Un roi peu « communicant »

Le fait que le roi soit très réservé en public amplifie ses difficultés à gouverner et renforce les incompréhensions entre le roi et les parlements. En effet, à des parlementaires qui aiment les discussions, il répond de façon très laconique : « Je veux être obéi », « Je réfléchirai à vos propositions ». La dernière réponse indigne souvent les magistrats qui pensent qu'en fait il demandera à ses ministres d'examiner la situation. Tout cela crée chez les parlementaires et au-delà l'idée que le roi ne s'occupe pas des affaires sérieuses du pays[268].

D'une façon générale, le roi ne sait guère faire valoir ses succès, il est bien trop réservé en public, de sorte que le public ne va bientôt connaître de lui que ce que disent des libelles qui colportent « ragots calomnieux, contes salaces » en les présentant « comme des nouvelles sûres ou comme les mémoires authentiques de personnages importants »[269]. Ces écrits ont d'autant plus d'influence que personne ne les dément. En effet, depuis l'expulsion des jésuites, les dévots ne le soutiennent plus guère et ne cherchent donc pas à contredire ces écrits[269].

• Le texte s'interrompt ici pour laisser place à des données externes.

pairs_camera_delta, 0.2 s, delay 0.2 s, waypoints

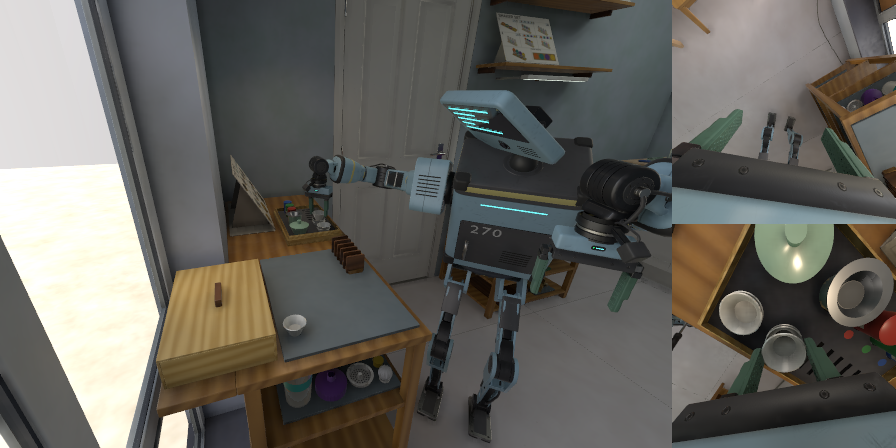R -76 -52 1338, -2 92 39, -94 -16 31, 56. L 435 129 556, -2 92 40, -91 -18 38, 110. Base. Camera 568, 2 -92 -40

De roi « bien-aimé » à « mal-aimé »

Dessin par Edmé Bouchardon pour la statue du Roi sur la Place Louis XV.

Durant une grande partie de son règne, Louis XV est considéré comme un héros national. Selon Kenneth N. Jassie et Jeffrey Merrick, à cette époque dans les chansons et les poèmes le roi était décrit comme le maître, le chrétien. Ses erreurs étaient attribuées à sa jeunesse et à ses conseillers[270]. La statue équestre d’Edmé Bouchardon fut originellement conçue pour célébrer le rôle du monarque dans la guerre victorieuse de la succession d’Autriche. Elle représentait le roi en faiseur de paix. Elle ne fut dévoilée qu’en après sa défaite dans la guerre de Sept Ans. L’œuvre de Bouchardon achevée par Jean-Baptiste Pigalle est alors utilisée par la couronne pour restaurer la confiance dans la monarchie[271]. Son piédestal est soutenu par les statues des quatre Vertus. Peu de temps après l'inauguration, on trouve sur le piédestal un distique, tracé d'une main inconnue, qui témoigne de l’impopularité du roi : « Grotesque monument / Infâme piédestal / Les vertus sont à pied / Le vice est à cheval. » Autre version : « Ah ! la belle statue, ah ! le beau piédestal, / Les vertus sont à pied et le vice à cheval[272]. »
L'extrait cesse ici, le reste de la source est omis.